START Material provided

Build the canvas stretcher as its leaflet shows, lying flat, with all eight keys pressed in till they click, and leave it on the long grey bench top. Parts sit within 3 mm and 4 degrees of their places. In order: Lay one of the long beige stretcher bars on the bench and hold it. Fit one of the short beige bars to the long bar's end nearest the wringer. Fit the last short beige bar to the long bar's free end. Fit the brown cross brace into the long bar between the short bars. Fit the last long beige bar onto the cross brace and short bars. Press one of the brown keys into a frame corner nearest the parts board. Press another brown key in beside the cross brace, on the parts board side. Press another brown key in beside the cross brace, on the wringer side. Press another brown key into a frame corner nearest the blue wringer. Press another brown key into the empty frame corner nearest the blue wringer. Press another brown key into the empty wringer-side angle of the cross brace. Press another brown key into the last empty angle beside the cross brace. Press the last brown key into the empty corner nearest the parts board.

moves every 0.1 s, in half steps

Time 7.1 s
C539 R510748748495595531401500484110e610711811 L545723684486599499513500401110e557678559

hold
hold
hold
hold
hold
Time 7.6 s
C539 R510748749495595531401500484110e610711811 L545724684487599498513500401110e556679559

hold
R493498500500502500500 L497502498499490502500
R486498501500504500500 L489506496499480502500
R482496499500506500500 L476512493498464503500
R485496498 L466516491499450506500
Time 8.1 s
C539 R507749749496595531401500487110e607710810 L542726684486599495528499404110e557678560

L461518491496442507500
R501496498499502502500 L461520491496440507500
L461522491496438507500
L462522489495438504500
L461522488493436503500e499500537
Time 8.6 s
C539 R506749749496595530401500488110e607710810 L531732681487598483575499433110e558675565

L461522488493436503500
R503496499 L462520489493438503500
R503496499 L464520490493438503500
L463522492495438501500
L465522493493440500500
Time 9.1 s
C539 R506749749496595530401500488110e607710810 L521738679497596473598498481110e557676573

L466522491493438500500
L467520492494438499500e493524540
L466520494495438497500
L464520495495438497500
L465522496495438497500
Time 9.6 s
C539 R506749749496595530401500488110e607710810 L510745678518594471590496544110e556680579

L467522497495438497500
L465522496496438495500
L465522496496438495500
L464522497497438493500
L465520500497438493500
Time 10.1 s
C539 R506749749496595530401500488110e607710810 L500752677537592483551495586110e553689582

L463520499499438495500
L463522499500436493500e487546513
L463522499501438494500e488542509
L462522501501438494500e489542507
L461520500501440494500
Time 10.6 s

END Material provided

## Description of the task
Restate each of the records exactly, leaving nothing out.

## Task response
Build the canvas stretcher as its leaflet shows, lying flat, with all eight keys pressed in till they click, and leave it on the long grey bench top. Parts sit within 3 mm and 4 degrees of their places. In order: Lay one of the long beige stretcher bars on the bench and hold it. Fit one of the short beige bars to the long bar's end nearest the wringer. Fit the last short beige bar to the long bar's free end. Fit the brown cross brace into the long bar between the short bars. Fit the last long beige bar onto the cross brace and short bars. Press one of the brown keys into a frame corner nearest the parts board. Press another brown key in beside the cross brace, on the parts board side. Press another brown key in beside the cross brace, on the wringer side. Press another brown key into a frame corner nearest the blue wringer. Press another brown key into the empty frame corner nearest the blue wringer. Press another brown key into the empty wringer-side angle of the cross brace. Press another brown key into the last empty angle beside the cross brace. Press the last brown key into the empty corner nearest the parts board.

moves every 0.1 s, in half steps

Time 7.1 s
C539 R510748748495595531401500484110e610711811 L545723684486599499513500401110e557678559

hold
hold
hold
hold
hold
Time 7.6 s
C539 R510748749495595531401500484110e610711811 L545724684487599498513500401110e556679559

hold
R493498500500502500500 L497502498499490502500
R486498501500504500500 L489506496499480502500
R482496499500506500500 L476512493498464503500
R485496498 L466516491499450506500
Time 8.1 s
C539 R507749749496595531401500487110e607710810 L542726684486599495528499404110e557678560

L461518491496442507500
R501496498499502502500 L461520491496440507500
L461522491496438507500
L462522489495438504500
L461522488493436503500e499500537
Time 8.6 s
C539 R506749749496595530401500488110e607710810 L531732681487598483575499433110e558675565

L461522488493436503500
R503496499 L462520489493438503500
R503496499 L464520490493438503500
L463522492495438501500
L465522493493440500500
Time 9.1 s
C539 R506749749496595530401500488110e607710810 L521738679497596473598498481110e557676573

L466522491493438500500
L467520492494438499500e493524540
L466520494495438497500
L464520495495438497500
L465522496495438497500
Time 9.6 s
C539 R506749749496595530401500488110e607710810 L510745678518594471590496544110e556680579

L467522497495438497500
L465522496496438495500
L465522496496438495500
L464522497497438493500
L465520500497438493500
Time 10.1 s
C539 R506749749496595530401500488110e607710810 L500752677537592483551495586110e553689582

L463520499499438495500
L463522499500436493500e487546513
L463522499501438494500e488542509
L462522501501438494500e489542507
L461520500501440494500
Time 10.6 s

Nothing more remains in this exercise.